Bunker Hill responds to remote Haitian island
Posted : Friday Jan 22, 2010 20:30:59 EST
SAN DIEGO — One day after arriving off Haiti’s coast to join in the massive U.S. military relief operation, guided missile cruiser Bunker Hill got its first major mission Wednesday from a desperate e-mail.
The massive Jan. 12 earthquake that’s killed more than 100,000, toppled countless buildings and damaged vital infrastructure has led thousands of scared and injured Haitians to flee by boat to La Gonave, a mountainous island that sits 20 miles west of Port-au-Prince.
In the small coastal town of Pointe-a-Raquettes, a Catholic missionary priest named Father Roosevelt Leriche had issued a call for help. More than 2,000 people displaced from their own towns ashore had inundated the town of 3,000 already suffering from a lack of drinking water, food and medical supplies, Leriche told friends with a Michigan-based religious group. The request for help reached the Navy, and Rear Adm. Ted Branch, Carl Vinson Carrier Strike Group’s commander, handed the mission to Capt. Dominic DeScisciolo. DeScisciolo, who commands Bunker Hill, contacted the priest and got a list of needed supplies.
“Our response, of course, was to send in our ship’s boats,” DeScisciolo said, speaking by telephone Friday from Bunker Hill as the ship sailed near the island. After several site surveys to establish beach and helicopter landing zones ashore, sailors in boat teams have shuttled food, medical supplies and fresh water the ship produced to the island.
“We used up pretty much all of our ship’s supply,” the captain said, adding a new supply list provided to Carl Vinson was filled the following morning.

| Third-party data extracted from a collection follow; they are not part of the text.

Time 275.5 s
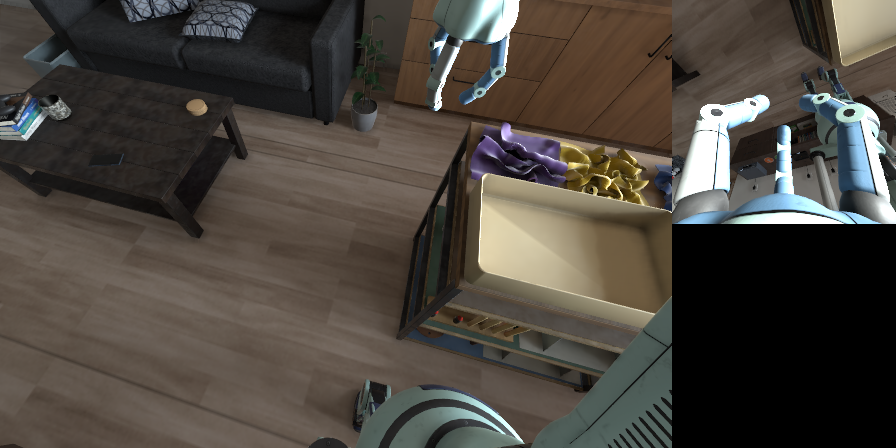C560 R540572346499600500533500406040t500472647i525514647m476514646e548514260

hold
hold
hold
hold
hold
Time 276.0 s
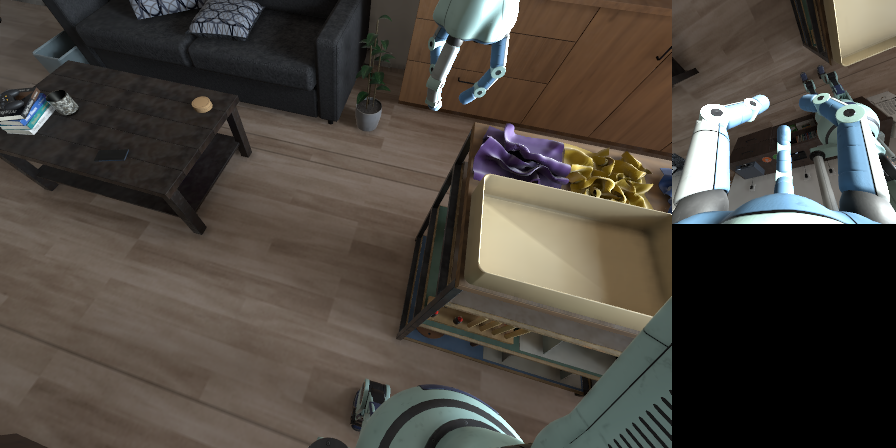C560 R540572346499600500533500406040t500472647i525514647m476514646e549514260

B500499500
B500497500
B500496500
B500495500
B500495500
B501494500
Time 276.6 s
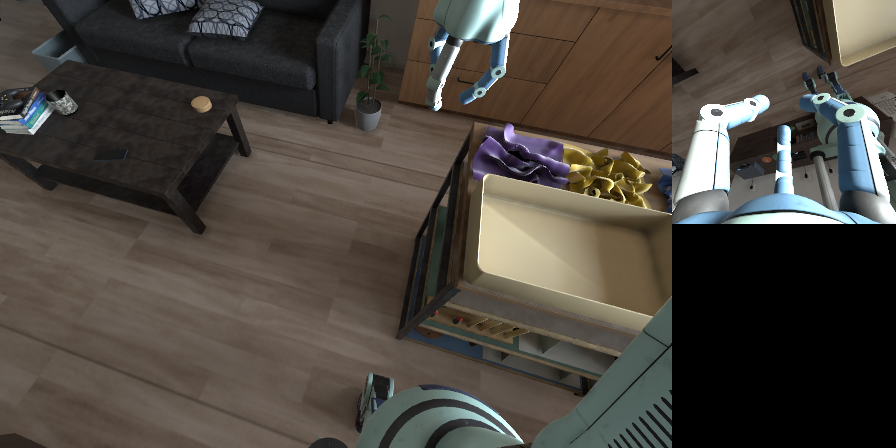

By boat and by helicopter over two days, the ship’s crew had distributed more than 1,100 meals and 2,200 gallons of water, he said, and its small medical team led by Chief Hospital Corpsman Carletus Patrick had treated seven critically injured patients, including four flown to Carl Vinson for more advanced medical care.
“We are making a difference here, one village at a time,” DeScisciolo said.
Residents were relieved to see the arrival of sailors and food, water, medicine and supplies, including bandages, syringes, IV solution and morphine, he said, and they joined in to help distribute supplies and help the injured.
“They had been watching the helicopters go by for days now, and the ships. They were wondering if the world had sort of passed them by,” he said.
Bunker Hill sailors provided diesel fuel to power the town’s generator, which also provided electricity to the town’s small medical clinic that had been overwhelmed by the wounded. A team of engineers, including Lt.jg Ernie Thompson and Electrician’s Mate 1st Class Omar Gonzalez, also went ashore and repaired a broken well pump, which once supplied the town with underground water, he said.
From the air, Pointe-a-Raquettes and the island of La Gonave appeared as a “primitive” town, with “more donkeys than cars,” DeScisciolo said. Even 10 days after the quake, “a steady stream of boats” has been leaving Port-au-Prince, some arriving on La Gonave.
On Thursday, Bunker Hill spotted a small boat with a U.S. flag hanging upside down — a sign of someone in distress — and DeScisciolo thought perhaps the three people in the boat were Americans. No, they were Haitians relaying a message from the island: “The water is running out, people are starving and people are very sick.” The men, offered food and water, took only the water and wanted only help for other people, the skipper said.
“Just in two days alone, we’ve learned a lot, and we have a lot to contribute,” he said.